In a press conference in the Rose Garden of the White House, Trump defied expectations that he would try to add the citizenship question to the census via executive order, especially after tweeting a little over a week ago that reports his administration was giving up on the question were wrong.
Instead, Trump said he will send federal workers combing through federal records to find the citizenship information he wants and send it to the Census Bureau of the U.S. Commerce Department, which oversees the decennial count of every resident of the United States.
Per the Times:
[Trump] said he was issuing an executive order instructing federal departments and agencies to provide the Census Bureau with citizenship data immediately.
“We are not backing down on our effort to determine the citizenship status of the United States population,” Mr. Trump insisted.
As the Times explains, the Supreme Court, in ruling against Trump’s desire to add a citizenship question to the census, found that the administration’s stated justification—protecting the voting rights of minorities—was “contrived.”
In his address Thursday, Trump did not provide additional justification for determining the citizenship status of all those living in the U.S., but, as Politico reports, promised: “We will leave no stone unturned.”
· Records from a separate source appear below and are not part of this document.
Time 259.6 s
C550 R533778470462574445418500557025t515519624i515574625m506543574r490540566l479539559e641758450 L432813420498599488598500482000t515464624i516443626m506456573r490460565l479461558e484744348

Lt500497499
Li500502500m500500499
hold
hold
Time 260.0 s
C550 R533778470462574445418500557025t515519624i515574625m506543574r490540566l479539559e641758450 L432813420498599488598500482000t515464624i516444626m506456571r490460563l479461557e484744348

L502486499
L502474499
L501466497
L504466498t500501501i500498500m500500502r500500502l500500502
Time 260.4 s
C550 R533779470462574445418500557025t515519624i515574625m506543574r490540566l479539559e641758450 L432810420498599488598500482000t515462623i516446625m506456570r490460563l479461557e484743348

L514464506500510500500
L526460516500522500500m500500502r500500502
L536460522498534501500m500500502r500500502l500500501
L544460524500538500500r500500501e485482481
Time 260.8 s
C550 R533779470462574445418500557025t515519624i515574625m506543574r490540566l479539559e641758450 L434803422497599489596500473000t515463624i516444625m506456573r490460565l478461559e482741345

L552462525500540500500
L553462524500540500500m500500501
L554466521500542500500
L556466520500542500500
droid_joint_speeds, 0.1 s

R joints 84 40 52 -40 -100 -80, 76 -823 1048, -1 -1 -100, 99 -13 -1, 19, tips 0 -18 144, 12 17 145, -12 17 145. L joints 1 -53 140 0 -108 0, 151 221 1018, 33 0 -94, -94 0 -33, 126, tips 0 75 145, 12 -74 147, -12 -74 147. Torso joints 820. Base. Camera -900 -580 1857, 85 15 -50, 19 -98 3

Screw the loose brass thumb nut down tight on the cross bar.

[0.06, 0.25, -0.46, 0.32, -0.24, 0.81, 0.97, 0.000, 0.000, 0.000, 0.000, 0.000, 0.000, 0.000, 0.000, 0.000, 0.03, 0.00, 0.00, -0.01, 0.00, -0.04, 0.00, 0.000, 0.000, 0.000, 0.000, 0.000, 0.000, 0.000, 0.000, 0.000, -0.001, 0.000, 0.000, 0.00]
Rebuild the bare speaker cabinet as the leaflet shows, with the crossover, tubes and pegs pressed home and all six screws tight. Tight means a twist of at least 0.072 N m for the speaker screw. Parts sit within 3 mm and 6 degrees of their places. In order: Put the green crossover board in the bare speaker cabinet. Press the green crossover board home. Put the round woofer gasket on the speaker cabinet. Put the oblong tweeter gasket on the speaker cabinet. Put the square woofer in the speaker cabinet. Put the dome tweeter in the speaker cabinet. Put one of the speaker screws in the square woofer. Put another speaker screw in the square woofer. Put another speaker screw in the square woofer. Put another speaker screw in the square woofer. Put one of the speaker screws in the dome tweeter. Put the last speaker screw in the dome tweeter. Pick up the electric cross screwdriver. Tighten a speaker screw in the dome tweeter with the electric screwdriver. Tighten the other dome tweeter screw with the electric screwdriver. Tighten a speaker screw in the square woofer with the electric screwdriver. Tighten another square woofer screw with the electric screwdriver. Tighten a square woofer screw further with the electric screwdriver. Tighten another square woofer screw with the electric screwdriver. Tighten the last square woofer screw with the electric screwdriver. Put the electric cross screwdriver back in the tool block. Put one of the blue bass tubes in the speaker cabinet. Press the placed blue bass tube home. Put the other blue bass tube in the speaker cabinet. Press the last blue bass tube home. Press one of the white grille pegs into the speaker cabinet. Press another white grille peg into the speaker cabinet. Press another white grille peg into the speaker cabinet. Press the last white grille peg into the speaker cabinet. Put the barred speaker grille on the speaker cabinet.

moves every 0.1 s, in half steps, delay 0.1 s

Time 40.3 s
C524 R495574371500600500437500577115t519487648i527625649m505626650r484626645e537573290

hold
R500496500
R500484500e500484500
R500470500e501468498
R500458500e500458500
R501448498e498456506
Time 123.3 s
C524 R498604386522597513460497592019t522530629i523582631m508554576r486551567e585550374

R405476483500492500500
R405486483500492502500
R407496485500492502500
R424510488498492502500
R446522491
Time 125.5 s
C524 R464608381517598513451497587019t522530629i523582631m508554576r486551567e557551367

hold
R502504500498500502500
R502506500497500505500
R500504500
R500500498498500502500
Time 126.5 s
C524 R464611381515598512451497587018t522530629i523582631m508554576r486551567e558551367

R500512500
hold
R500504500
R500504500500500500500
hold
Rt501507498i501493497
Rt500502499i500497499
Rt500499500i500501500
Of course, having the citizenship status of everyone in the U.S. collected in some kind of database, however Trump sees fit, is sure to trigger a whole new set of lawsuits.
As Politico explains:
The decision will, at least temporarily, turn down the temperature on a divisive issue that has pitted Trump against civil rights groups, states and cities, who warned that the question would decrease participation among immigrant communities, diminishing their political power and jeopardizing federal funding in mostly Democratic-leaning areas. The census results are used to determine the disbursement of federal aid as well as to draw congressional districts.
But Trump’s latest move might simply take the fight in another direction.
“It doesn’t matter what they do, I’m sure it will get litigated,” Senate Majority Whip John Thune (R-S.D.) said earlier on Thursday. “And that’s why I’ve said all along that I have no problem, that question on there is perfectly appropriate. They need to figure out a legal way to do it.”
And the concept of centralizing personal information into larger databases has proven controversial at times in the past.